WASHINGTON - Gay troops can serve openly in the armed forces without harming the military's ability to fight, the Pentagon's top leaders said yesterday, declaring that the 17-year-old "don't ask, don't tell" law should be scrapped and pointing to a new survey that shows most troops wouldn't mind.

President Barack Obama, citing the troop poll, urged the Senate to repeal the ban before adjourning in the next few weeks, but there is still no indication whether Republican objections can be overcome.

Still, the survey put new pressure on GOP opponents, led by Arizona Sen.

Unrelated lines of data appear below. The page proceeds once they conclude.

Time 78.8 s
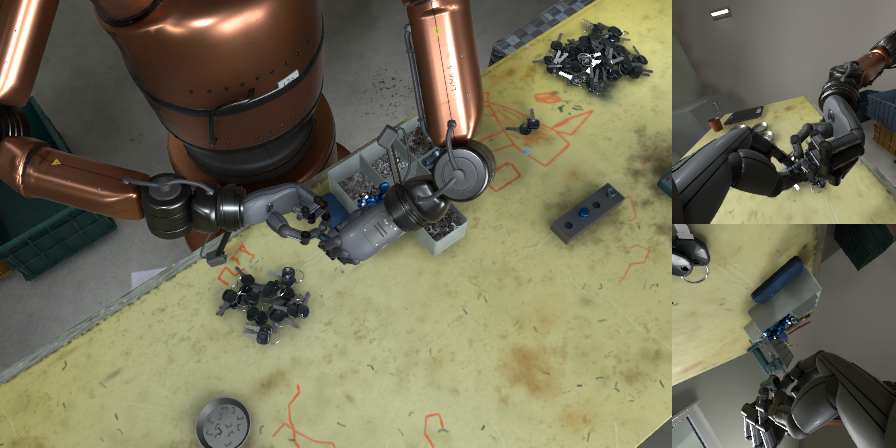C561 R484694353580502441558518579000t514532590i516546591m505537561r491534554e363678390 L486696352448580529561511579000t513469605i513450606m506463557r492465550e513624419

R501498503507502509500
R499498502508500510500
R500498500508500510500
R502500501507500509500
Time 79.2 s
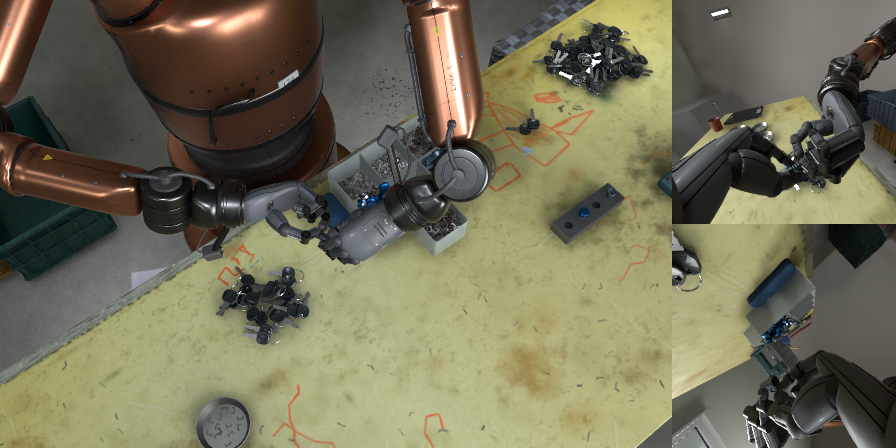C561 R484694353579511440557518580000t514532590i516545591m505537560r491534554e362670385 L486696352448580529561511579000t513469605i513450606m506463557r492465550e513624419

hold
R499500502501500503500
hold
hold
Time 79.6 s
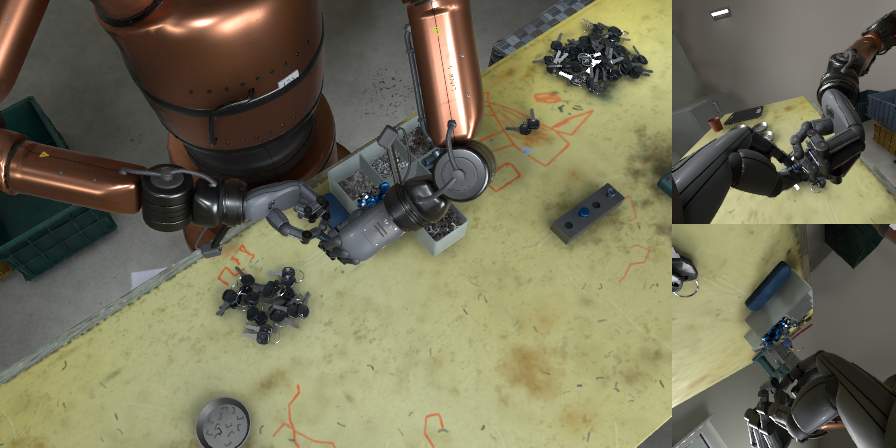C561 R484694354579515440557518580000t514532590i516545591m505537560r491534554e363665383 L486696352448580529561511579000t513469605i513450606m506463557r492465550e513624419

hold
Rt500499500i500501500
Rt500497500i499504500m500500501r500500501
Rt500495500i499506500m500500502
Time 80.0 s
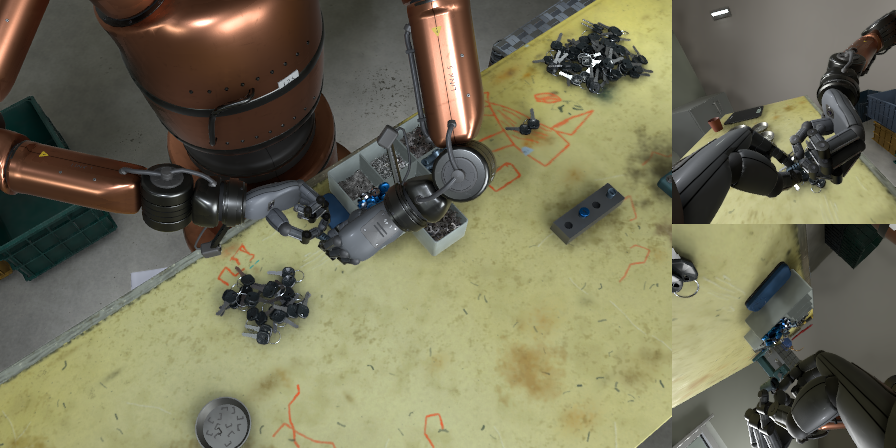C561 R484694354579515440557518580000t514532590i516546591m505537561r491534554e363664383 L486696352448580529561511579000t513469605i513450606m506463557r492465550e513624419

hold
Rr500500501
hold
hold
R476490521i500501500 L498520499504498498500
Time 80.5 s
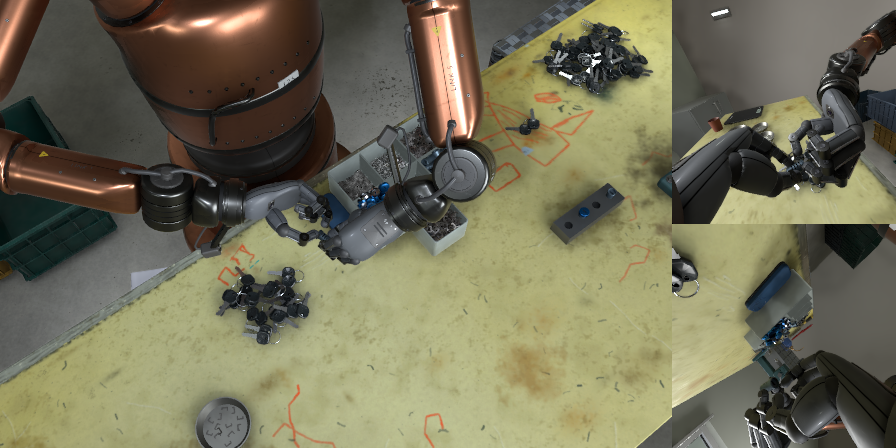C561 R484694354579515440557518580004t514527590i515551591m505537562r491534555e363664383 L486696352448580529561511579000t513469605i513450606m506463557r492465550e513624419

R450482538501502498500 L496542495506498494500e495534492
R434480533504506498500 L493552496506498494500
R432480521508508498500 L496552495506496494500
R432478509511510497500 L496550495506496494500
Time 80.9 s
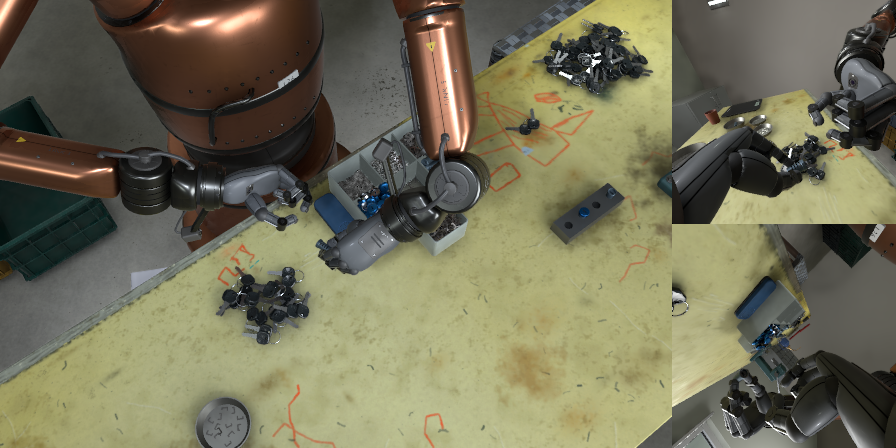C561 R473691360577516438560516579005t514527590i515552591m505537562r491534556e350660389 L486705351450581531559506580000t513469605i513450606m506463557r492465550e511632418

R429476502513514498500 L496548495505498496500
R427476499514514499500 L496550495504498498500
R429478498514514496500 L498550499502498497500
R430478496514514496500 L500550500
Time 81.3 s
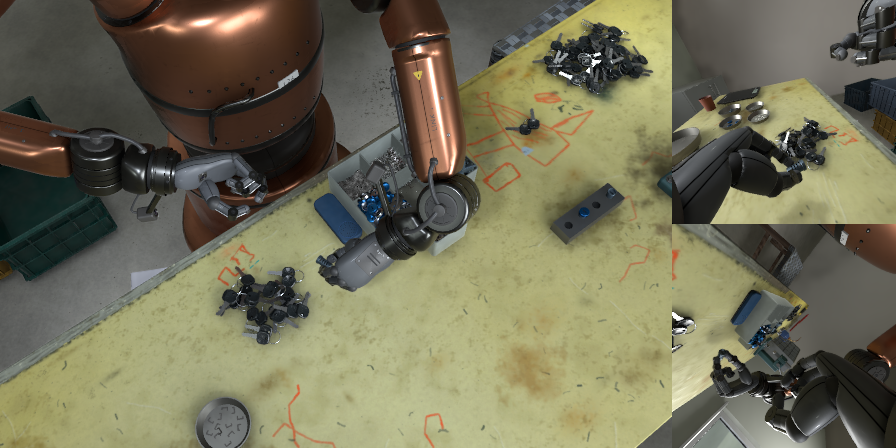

John McCain, who say efforts to repeal the law are politically motivated and dangerous at a time of two wars.

Defense Secretary Robert Gates said the ban on openly gay military service "requires people to lie," and called for quick Senate action.

"We spend a lot of time in the military talking about integrity and honor and values. Telling the truth is a pretty important value in that scale," Gates said as he released the Pentagon study showing that most people currently in uniform don't care about the ban.

McCain and other critics say the Pentagon's report doesn't address risks to morale and fighting mettle. Gates countered: "I obviously have a lot of admiration and respect for Sen. McCain, but in this respect I think that he's mistaken."

Senate Democrats plan to force a vote this month. Senate Republicans were generally silent following release of the Pentagon recommendations for repealing the ban.

Although historic, yesterday's recommendation that the military for the first time allow openly gay people came with a caveat that also frustrates many supporters of repeal. Gates wants an indefinite grace period while the Pentagon prepares for the policy change and phases it in.

"It would be unwise to push ahead with full implementation of repeal before more can be done to prepare the force, in particular those ground combat specialties and units, for what could be a disruptive and disorienting change," Gates said.